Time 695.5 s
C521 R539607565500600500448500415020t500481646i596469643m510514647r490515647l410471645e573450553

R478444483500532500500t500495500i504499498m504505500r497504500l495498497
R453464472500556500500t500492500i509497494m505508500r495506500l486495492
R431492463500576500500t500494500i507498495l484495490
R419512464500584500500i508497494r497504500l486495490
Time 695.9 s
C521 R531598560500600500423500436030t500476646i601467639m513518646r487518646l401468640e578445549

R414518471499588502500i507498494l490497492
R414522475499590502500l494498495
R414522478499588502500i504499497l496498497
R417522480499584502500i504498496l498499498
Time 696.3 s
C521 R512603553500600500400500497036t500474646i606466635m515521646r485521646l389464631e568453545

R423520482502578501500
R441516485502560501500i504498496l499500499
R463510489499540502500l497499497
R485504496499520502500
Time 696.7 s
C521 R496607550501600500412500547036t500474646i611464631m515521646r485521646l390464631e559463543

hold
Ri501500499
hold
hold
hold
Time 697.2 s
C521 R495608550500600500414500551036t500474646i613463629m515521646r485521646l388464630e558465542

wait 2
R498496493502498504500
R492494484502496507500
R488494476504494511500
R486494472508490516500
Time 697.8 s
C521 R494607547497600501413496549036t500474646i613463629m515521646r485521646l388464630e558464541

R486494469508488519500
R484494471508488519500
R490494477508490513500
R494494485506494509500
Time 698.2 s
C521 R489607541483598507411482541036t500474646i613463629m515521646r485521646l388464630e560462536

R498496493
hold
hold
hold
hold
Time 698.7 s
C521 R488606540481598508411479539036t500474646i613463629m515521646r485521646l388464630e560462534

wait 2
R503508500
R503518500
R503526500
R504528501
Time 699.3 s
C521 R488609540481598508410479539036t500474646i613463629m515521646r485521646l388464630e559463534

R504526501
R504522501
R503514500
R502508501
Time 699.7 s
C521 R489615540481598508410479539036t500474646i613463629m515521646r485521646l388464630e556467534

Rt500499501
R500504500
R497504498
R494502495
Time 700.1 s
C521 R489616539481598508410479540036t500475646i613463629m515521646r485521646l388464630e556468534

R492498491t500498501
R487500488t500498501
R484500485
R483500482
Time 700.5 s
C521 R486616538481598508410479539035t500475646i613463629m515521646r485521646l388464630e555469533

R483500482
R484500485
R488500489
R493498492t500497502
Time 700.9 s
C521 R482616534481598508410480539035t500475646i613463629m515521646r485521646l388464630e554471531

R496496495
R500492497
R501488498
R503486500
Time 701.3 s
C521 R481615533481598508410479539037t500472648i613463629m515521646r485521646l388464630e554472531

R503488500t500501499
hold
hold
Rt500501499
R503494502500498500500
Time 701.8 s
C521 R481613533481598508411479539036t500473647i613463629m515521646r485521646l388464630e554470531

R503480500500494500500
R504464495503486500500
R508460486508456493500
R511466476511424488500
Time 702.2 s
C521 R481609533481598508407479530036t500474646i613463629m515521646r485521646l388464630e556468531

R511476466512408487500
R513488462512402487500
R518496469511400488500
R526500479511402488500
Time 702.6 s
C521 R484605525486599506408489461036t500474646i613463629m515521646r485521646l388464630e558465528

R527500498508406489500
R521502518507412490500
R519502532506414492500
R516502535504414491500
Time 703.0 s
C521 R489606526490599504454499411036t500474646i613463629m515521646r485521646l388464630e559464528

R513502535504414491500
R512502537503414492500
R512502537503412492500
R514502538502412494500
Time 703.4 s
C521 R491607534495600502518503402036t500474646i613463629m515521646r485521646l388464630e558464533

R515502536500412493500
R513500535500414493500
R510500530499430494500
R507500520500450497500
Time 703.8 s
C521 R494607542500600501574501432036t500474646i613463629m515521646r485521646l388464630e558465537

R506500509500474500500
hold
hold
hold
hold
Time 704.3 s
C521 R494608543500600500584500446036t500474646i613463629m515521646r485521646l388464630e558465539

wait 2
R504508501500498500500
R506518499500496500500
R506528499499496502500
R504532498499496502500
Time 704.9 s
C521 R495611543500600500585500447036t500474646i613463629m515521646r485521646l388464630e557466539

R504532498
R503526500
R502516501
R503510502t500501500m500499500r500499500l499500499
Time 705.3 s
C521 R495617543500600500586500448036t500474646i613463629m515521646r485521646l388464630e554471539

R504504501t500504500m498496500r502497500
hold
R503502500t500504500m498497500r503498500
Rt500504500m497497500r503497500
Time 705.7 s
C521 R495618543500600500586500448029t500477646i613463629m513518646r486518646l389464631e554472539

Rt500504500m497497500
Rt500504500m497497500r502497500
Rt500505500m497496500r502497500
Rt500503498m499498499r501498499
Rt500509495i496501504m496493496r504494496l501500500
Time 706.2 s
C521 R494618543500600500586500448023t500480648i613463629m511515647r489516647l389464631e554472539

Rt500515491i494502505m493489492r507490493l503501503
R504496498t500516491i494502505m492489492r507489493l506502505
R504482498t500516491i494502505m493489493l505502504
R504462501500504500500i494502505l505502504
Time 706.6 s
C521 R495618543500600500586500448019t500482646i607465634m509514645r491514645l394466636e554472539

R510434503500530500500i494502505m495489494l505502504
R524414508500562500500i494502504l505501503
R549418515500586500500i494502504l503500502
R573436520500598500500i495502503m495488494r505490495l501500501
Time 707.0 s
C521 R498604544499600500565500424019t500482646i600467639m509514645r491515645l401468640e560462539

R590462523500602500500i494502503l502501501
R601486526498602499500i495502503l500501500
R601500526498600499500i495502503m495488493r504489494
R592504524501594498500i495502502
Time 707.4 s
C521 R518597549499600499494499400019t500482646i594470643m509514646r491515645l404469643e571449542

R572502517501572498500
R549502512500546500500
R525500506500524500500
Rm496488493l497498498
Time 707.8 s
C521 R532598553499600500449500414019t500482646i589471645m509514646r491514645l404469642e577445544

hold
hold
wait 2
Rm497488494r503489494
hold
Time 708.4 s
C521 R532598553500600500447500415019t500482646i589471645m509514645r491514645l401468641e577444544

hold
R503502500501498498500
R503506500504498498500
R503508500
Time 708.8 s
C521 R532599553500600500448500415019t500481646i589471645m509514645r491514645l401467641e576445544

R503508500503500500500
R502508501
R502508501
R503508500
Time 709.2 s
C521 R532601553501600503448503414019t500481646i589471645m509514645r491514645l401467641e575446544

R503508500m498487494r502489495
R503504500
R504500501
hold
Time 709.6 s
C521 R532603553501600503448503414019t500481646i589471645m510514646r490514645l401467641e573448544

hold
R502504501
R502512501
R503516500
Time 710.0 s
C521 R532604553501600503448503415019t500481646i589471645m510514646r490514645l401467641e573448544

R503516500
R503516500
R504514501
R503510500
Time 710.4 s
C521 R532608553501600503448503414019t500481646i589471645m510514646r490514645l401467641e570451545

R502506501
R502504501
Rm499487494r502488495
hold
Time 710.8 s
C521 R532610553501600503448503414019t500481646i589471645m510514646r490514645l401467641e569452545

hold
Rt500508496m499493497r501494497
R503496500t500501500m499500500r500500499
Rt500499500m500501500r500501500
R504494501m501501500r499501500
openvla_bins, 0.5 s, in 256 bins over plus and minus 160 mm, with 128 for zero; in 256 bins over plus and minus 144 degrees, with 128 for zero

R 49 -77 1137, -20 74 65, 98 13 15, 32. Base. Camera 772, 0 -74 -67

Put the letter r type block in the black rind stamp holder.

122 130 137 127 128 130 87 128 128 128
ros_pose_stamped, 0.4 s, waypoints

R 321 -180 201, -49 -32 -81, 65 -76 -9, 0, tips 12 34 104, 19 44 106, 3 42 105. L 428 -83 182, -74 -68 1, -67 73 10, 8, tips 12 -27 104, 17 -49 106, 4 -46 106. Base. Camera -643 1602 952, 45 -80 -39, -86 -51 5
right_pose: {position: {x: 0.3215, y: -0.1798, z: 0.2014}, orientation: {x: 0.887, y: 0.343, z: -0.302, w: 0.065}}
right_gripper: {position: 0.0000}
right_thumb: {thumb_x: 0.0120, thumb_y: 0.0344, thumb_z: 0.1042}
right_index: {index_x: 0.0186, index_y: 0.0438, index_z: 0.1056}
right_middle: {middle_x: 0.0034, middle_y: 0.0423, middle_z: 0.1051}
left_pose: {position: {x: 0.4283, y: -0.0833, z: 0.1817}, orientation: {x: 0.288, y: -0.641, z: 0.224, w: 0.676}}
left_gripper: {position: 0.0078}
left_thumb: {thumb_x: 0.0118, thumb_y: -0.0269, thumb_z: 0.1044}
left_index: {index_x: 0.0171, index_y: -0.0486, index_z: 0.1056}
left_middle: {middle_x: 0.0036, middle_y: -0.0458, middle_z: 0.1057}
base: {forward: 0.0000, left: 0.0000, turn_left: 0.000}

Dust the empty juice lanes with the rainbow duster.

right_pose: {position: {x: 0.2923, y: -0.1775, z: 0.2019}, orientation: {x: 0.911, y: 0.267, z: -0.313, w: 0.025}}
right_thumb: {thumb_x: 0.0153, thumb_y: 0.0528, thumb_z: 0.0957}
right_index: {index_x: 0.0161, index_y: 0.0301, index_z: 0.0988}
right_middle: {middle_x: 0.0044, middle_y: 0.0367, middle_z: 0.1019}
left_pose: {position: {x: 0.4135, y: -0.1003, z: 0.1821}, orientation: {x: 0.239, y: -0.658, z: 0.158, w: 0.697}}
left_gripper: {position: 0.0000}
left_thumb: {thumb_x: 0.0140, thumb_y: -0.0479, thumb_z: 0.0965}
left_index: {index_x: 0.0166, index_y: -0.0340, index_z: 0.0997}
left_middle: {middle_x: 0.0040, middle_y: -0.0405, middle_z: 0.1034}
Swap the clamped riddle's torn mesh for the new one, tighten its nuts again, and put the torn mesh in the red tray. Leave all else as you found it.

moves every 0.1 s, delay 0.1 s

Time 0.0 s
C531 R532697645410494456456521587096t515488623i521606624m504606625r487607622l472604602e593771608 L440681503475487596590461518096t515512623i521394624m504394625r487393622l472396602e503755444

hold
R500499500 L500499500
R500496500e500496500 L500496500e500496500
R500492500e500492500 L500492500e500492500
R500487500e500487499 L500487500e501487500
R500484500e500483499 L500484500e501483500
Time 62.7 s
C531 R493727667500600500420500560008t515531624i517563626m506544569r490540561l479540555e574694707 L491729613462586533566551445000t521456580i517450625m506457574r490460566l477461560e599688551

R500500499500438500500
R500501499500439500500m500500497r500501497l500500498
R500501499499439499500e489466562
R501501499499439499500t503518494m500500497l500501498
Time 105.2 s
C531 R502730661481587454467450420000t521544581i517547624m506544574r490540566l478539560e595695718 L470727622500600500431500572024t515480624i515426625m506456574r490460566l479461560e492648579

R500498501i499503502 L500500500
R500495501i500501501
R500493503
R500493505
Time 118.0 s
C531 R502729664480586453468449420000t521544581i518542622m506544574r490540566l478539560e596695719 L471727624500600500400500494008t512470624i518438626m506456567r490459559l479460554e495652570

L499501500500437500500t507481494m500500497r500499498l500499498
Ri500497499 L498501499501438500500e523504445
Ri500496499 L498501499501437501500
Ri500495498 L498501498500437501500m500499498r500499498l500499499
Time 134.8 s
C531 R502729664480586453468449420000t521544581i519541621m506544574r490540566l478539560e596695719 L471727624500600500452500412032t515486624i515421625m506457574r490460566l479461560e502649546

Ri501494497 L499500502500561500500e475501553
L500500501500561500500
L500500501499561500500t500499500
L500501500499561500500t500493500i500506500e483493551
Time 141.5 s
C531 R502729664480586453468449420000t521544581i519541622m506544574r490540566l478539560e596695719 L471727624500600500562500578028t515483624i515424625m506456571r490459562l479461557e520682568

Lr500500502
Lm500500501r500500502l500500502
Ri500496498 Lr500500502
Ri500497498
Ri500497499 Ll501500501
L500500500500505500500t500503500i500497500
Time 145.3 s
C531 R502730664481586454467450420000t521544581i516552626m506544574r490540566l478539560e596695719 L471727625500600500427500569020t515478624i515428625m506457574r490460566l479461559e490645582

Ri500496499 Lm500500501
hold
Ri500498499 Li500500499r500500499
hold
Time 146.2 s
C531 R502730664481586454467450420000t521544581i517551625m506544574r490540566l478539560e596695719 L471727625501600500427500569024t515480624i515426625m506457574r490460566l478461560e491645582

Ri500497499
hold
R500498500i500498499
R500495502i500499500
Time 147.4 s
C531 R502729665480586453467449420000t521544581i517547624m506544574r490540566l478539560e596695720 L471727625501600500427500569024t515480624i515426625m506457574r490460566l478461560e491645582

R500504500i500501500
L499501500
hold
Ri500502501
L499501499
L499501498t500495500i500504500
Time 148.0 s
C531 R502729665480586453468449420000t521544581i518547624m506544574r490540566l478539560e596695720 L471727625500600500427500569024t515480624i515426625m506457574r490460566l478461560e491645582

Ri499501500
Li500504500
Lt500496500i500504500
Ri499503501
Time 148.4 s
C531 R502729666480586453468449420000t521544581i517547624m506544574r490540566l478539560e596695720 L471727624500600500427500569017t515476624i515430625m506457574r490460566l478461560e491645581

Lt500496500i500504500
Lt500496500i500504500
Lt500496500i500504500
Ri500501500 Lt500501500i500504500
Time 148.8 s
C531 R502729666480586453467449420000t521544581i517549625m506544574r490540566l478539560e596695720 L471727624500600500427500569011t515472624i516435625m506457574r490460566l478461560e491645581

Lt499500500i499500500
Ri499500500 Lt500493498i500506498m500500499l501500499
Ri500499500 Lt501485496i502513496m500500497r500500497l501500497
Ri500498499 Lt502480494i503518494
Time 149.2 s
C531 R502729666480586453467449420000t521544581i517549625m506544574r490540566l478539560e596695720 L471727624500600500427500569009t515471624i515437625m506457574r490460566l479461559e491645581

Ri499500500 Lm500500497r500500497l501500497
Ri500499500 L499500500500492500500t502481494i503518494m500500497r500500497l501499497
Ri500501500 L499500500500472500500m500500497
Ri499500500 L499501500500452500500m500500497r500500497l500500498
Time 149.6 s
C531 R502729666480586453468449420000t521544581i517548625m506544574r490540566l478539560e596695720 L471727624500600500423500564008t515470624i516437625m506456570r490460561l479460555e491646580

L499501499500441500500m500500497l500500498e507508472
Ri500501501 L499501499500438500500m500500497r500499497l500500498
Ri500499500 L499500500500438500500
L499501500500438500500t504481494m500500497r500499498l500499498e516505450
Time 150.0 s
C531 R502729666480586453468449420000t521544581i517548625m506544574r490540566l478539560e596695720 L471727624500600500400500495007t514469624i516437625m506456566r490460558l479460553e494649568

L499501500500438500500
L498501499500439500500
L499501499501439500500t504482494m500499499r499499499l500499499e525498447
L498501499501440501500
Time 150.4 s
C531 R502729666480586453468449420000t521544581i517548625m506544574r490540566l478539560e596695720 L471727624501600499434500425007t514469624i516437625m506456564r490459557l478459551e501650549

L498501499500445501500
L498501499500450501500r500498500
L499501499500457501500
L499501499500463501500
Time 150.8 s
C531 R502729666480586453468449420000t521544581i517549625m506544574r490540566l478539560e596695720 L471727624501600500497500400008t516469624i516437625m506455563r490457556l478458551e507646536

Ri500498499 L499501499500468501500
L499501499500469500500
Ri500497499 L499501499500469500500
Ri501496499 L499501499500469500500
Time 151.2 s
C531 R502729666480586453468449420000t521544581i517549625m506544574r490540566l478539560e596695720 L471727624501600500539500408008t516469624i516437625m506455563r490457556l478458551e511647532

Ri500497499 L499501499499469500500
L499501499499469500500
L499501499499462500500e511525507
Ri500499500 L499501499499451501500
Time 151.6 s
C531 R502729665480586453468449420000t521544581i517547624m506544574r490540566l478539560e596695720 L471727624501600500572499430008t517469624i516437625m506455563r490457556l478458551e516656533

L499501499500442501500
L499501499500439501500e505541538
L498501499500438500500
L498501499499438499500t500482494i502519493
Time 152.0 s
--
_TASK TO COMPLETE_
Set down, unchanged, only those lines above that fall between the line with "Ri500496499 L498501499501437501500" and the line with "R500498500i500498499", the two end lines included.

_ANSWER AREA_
Ri500496499 L498501499501437501500
Ri500495498 L498501498500437501500m500499498r500499498l500499499
Time 134.8 s
C531 R502729664480586453468449420000t521544581i519541621m506544574r490540566l478539560e596695719 L471727624500600500452500412032t515486624i515421625m506457574r490460566l479461560e502649546

Ri501494497 L499500502500561500500e475501553
L500500501500561500500
L500500501499561500500t500499500
L500501500499561500500t500493500i500506500e483493551
Time 141.5 s
C531 R502729664480586453468449420000t521544581i519541622m506544574r490540566l478539560e596695719 L471727624500600500562500578028t515483624i515424625m506456571r490459562l479461557e520682568

Lr500500502
Lm500500501r500500502l500500502
Ri500496498 Lr500500502
Ri500497498
Ri500497499 Ll501500501
L500500500500505500500t500503500i500497500
Time 145.3 s
C531 R502730664481586454467450420000t521544581i516552626m506544574r490540566l478539560e596695719 L471727625500600500427500569020t515478624i515428625m506457574r490460566l479461559e490645582

Ri500496499 Lm500500501
hold
Ri500498499 Li500500499r500500499
hold
Time 146.2 s
C531 R502730664481586454467450420000t521544581i517551625m506544574r490540566l478539560e596695719 L471727625501600500427500569024t515480624i515426625m506457574r490460566l478461560e491645582

Ri500497499
hold
R500498500i500498499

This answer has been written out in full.